It is important to consider the use of artificial motion for eye tracking data quality evaluation in the context of the current practice of using actual biological motion for that purpose. Prior to a typical evaluation of eye tracker spatial accuracy and precision with human observers a conversion of raw eye tracker data to screen coordinates must be performed by using a mapping function. This function is derived from a process known as calibration, in which a set of targets in known positions on the screen are displayed, and subjects are asked to fixate (i.e., direct and hold their gaze) on the centre of the target. The corresponding eye tracker position data is recorded for each calibration point and the mapping function is derived. Following calibration, the eye tracker data typically contains gaze position in screen coordinates. Accuracy is then computed as the average distance in degrees of visual angle between the gaze position reported by the eye tracker and the centre of the fixated targets. In addition, precision is computed based on the variance in eye tracker gaze position data (e.g., standard deviation [SD] and root mean square [RMS]; see Holmqvist et al., Citation2011, for a review) when subjects repeatedly fixate the same points. Calibration schemes reported in the literature use anywhere from 3 points to 25 points. Importantly, the choices of a mapping function and the calibration process have a powerful impact on the nature and magnitude of systematic errors that are introduced, thereby influencing accuracy.

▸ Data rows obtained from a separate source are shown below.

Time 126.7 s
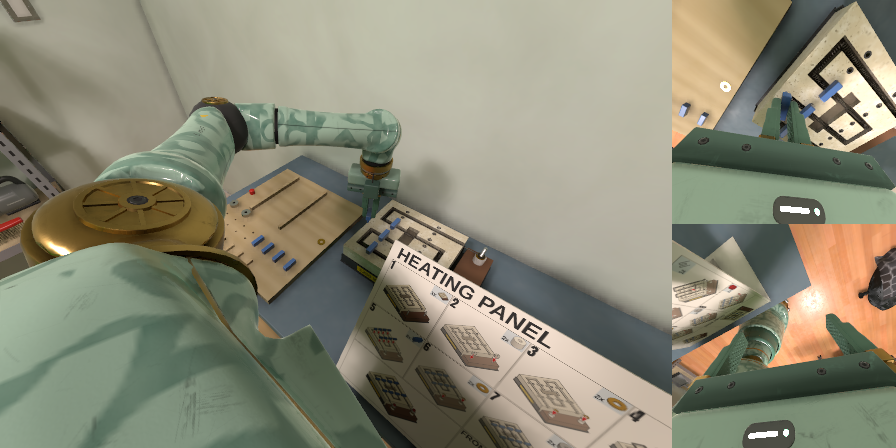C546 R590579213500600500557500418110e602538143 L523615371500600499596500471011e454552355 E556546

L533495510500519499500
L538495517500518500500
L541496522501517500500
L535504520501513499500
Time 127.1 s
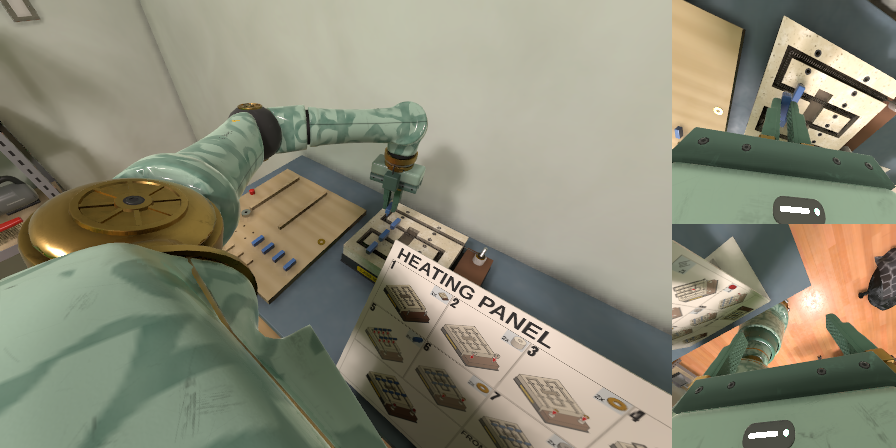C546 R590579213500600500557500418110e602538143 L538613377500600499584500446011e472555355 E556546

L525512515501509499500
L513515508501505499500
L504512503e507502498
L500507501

One major problem with using human observers to evaluate accuracy and precision is the fact that the entire procedure is based on the assumption that eye tracker data points are collected when observers are looking at the centre of fixation targets. This assumption is clearly false as observers have limited control in accurately directing and holding their gaze and limited awareness for their actual gaze position. In one sense the procedure as described earlier shares some of the classic problems of any method which primarily depends on subjective report. Another problem with attempting to measure eye tracking data quality with human observers is that the procedure used is typically limited to gathering data while subjects are fixating static targets. Ironically, devices purported to be eye movement monitoring systems are evaluated under conditions in which the eye is assumed to be motionless. In fact, even during fixations, the normal eye is never still due to miniature eye movements (i.e., microsaccades, drift, and tremor). The emphasis on the tracking of “stationary” biological or artificial eyes as a primary method for eye tracker data quality evaluation has the unfortunate consequence of creating an incentive for manufacturers to produce systems that use heavy filtering (i.e., denoising algorithms) that, while making the eye look stable during fixations, severely distort the eye movement signal in terms of the velocity profile of the motion. Although appearing to improve static accuracy, it is often not appreciated that such filtering destroys important aspects of data quality including the temporal accuracy of identifying the beginning and end of fixations, the number of fixations detected (see Holmqvist et al., Citation2012), the kinematics of saccadic eye movements, the ability to detect small saccades, and eye movements produced while looking at dynamic stimuli (e.g., smooth pursuit).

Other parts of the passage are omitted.